The garden literature of The Artist’s Garden

Today we have a guest post from Anna Marley, author of The Artist's Garden: American Impressionism and the Garden Movement, sharing the story behind the catalog and its accompanying exhibition, which opens today! In this post, she shares some images from the book and show. Click any image to see a larger version in a new window.

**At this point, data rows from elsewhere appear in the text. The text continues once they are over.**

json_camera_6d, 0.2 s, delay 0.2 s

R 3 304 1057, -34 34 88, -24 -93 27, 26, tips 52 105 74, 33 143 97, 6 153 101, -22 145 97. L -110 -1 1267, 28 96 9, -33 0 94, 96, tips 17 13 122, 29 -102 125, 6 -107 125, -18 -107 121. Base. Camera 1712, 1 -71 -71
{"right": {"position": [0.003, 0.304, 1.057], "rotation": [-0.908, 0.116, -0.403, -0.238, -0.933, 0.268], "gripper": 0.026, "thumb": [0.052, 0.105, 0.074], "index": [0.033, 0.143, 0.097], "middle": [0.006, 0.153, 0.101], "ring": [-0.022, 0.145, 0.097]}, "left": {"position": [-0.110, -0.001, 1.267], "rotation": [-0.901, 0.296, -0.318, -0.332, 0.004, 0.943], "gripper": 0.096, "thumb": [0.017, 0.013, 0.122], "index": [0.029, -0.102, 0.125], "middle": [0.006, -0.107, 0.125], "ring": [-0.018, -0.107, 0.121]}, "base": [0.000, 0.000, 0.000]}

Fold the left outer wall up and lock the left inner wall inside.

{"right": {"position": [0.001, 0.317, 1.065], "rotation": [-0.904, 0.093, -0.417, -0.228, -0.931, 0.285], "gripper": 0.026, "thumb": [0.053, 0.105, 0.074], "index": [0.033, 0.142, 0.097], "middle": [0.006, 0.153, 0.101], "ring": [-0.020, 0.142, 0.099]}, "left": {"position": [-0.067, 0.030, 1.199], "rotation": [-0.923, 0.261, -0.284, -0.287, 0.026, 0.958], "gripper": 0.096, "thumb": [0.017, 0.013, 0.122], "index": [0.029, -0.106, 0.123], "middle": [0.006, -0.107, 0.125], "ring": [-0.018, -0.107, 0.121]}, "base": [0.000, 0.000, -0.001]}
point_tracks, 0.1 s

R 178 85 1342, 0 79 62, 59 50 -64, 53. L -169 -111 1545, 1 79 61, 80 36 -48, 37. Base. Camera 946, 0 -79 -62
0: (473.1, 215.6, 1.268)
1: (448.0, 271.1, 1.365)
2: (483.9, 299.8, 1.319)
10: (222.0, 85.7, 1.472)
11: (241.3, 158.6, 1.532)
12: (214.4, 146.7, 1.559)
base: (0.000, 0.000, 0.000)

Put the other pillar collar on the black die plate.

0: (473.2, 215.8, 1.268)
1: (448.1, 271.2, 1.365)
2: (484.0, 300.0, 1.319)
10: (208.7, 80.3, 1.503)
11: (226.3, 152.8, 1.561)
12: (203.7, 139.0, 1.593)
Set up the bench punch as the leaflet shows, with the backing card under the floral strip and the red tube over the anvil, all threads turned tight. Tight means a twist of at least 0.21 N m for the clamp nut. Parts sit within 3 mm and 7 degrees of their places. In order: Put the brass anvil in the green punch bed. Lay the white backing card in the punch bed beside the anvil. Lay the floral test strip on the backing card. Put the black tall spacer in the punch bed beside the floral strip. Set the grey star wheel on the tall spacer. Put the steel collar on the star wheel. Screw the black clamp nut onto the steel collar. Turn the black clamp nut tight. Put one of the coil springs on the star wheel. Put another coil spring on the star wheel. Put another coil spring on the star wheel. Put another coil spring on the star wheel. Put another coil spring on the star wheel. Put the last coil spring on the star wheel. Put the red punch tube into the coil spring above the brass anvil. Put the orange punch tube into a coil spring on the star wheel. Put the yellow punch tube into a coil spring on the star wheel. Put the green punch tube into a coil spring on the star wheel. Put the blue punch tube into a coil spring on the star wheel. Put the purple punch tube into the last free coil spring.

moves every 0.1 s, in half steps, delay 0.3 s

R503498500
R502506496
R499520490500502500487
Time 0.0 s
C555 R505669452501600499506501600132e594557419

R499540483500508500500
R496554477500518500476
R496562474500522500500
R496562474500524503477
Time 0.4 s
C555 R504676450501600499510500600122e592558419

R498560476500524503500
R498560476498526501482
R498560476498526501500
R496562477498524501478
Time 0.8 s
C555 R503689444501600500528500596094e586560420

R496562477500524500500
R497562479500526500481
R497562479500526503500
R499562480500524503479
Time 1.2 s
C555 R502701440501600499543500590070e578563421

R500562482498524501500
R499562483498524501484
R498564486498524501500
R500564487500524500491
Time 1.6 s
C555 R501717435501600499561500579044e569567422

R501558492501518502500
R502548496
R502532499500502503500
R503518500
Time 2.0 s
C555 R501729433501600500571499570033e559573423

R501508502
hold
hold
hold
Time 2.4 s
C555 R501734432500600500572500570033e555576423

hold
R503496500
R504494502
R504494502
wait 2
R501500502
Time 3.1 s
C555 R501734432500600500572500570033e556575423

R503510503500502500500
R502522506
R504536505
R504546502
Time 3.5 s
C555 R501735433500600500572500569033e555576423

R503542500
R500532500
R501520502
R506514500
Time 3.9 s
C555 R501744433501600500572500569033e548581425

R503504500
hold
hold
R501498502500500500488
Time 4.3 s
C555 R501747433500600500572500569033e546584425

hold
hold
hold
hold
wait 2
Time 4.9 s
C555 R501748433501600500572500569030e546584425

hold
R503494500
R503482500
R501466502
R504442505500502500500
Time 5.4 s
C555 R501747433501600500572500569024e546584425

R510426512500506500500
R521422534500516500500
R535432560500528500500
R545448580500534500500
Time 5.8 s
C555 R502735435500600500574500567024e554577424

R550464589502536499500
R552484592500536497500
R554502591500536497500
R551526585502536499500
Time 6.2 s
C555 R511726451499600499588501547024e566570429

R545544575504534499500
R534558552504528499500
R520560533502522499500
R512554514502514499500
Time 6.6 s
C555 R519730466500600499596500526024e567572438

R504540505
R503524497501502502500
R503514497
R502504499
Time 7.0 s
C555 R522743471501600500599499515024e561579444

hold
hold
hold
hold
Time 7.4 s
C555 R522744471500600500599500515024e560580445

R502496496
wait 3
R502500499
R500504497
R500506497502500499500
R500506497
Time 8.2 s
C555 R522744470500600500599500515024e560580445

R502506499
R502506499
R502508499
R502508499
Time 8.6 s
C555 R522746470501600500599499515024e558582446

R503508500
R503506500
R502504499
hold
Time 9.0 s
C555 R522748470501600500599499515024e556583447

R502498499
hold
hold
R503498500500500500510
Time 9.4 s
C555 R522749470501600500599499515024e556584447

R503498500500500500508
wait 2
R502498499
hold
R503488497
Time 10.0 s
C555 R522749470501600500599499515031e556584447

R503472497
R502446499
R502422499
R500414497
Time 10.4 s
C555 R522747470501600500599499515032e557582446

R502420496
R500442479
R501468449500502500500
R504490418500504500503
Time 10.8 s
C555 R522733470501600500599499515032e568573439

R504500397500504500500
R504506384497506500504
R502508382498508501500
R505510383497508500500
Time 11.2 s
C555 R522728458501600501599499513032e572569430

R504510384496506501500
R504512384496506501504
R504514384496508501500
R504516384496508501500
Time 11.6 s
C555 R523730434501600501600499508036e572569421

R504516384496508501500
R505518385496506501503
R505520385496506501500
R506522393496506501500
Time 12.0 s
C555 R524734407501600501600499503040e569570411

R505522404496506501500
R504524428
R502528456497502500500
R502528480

In the summer of 2013, I was privileged to receive a Research Fellowship from the Winterthur Museum, Garden, and Library to work on the research and writing that resulted in the catalog The Artist’s Garden: American Impressionism and the Garden Movement, and the exhibition that accompanies it. I spent a month at Winterthur immersing myself in the contemporary garden literature of the period. This literature informed both my scholarship and the objects we have included in the exhibition. In this blog post I want to highlight some of the beautiful books and magazines that are bound up in The Artist’s Garden.

87-JEKYLL-ANNUALS AND BIENNIALS NIGELLA-WINTERTHUR SB405 J47 Nigella

Gertrude Jekyll (1843–1932), Annuals and Biennials: The Best Annual and Biennial Plants and Their Uses in the Garden (New York: Charles Scribner’s Sons, 1916). Courtesy of The Winterthur Library: Printed Book and Periodical Collection (Plate 87).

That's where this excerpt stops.